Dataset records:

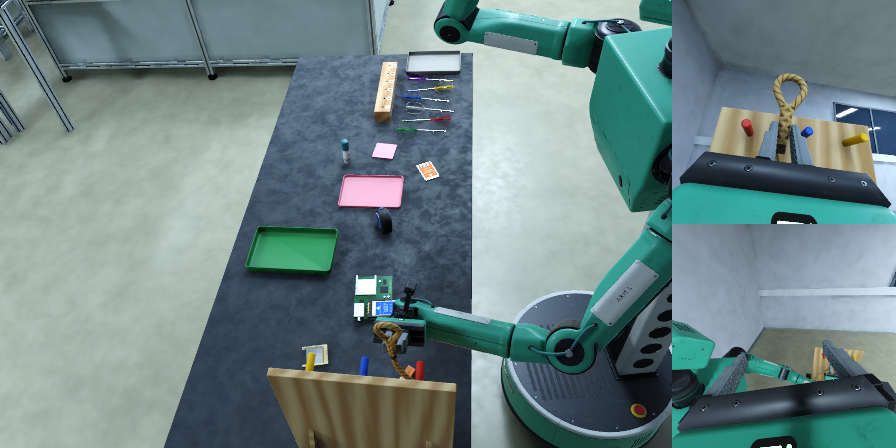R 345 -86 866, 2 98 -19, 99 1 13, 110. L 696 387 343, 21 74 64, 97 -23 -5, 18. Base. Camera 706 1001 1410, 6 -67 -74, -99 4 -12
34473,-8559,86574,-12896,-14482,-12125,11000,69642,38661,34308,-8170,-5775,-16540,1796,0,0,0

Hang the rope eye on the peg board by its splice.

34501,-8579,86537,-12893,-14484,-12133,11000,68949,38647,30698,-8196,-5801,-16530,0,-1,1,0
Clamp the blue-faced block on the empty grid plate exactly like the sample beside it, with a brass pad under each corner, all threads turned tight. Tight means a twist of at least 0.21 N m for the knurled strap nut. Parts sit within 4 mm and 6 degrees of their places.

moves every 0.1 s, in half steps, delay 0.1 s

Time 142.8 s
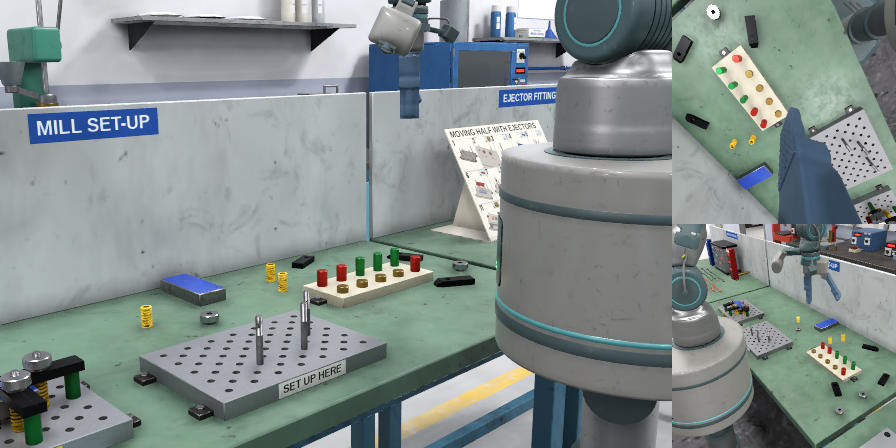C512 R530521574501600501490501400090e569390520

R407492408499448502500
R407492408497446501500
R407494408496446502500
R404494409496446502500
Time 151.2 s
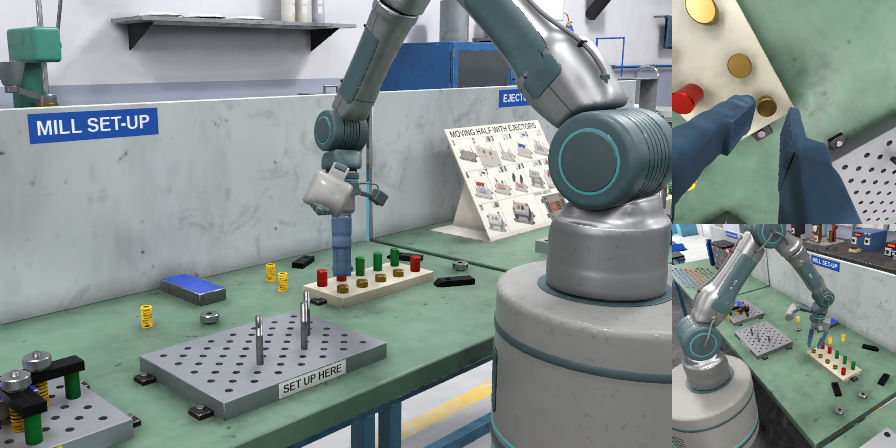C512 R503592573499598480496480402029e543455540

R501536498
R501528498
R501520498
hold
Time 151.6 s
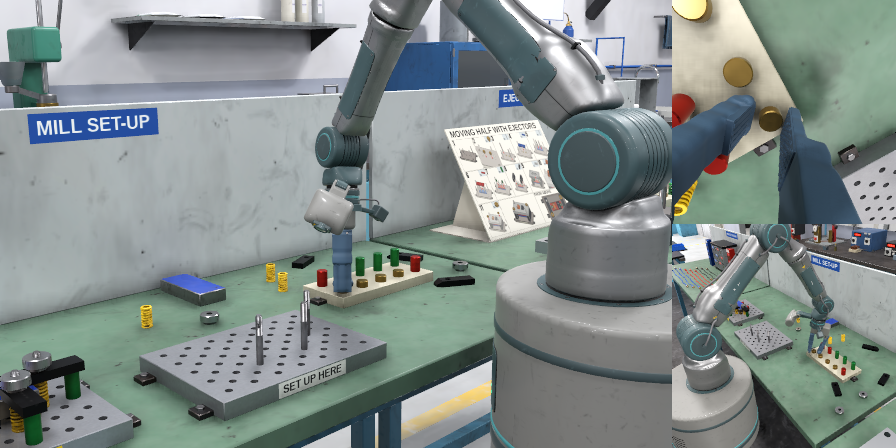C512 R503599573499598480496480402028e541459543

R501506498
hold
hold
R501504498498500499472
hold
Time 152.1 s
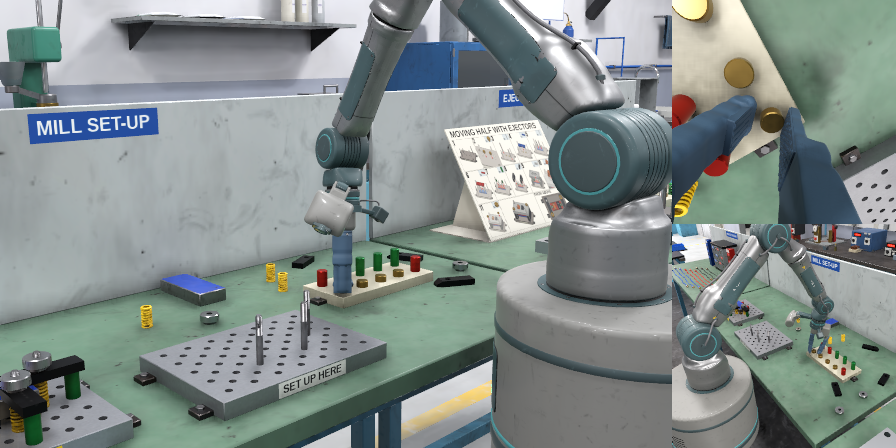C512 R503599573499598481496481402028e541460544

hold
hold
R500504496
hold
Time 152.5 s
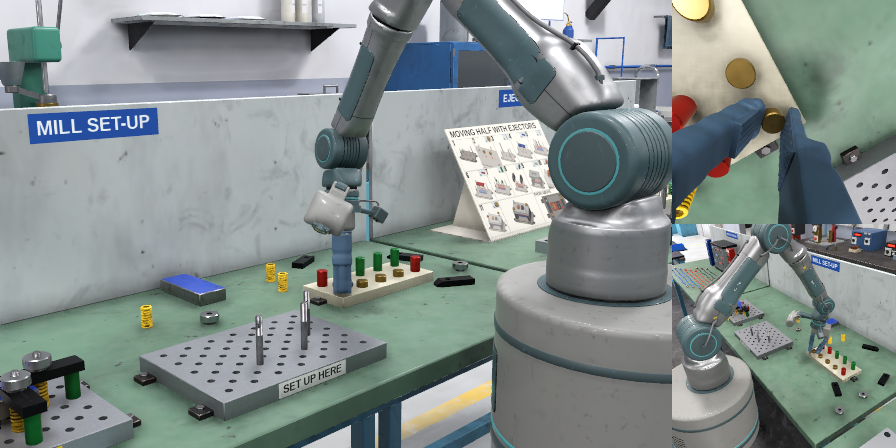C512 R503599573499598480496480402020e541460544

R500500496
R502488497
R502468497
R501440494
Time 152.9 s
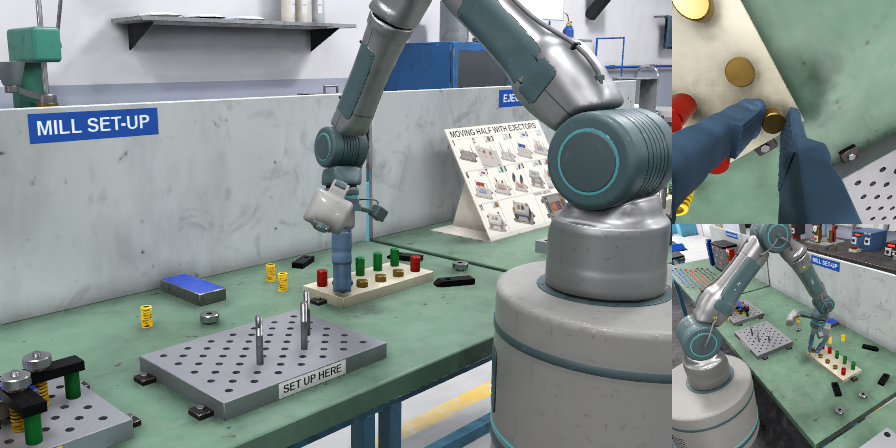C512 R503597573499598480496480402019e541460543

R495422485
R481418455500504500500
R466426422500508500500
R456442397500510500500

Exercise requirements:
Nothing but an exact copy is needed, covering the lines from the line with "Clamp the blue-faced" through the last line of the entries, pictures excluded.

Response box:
Clamp the blue-faced block on the empty grid plate exactly like the sample beside it, with a brass pad under each corner, all threads turned tight. Tight means a twist of at least 0.21 N m for the knurled strap nut. Parts sit within 4 mm and 6 degrees of their places.

moves every 0.1 s, in half steps, delay 0.1 s

Time 142.8 s
C512 R530521574501600501490501400090e569390520

R407492408499448502500
R407492408497446501500
R407494408496446502500
R404494409496446502500
Time 151.2 s
C512 R503592573499598480496480402029e543455540

R501536498
R501528498
R501520498
hold
Time 151.6 s
C512 R503599573499598480496480402028e541459543

R501506498
hold
hold
R501504498498500499472
hold
Time 152.1 s
C512 R503599573499598481496481402028e541460544

hold
hold
R500504496
hold
Time 152.5 s
C512 R503599573499598480496480402020e541460544

R500500496
R502488497
R502468497
R501440494
Time 152.9 s
C512 R503597573499598480496480402019e541460543

R495422485
R481418455500504500500
R466426422500508500500
R456442397500510500500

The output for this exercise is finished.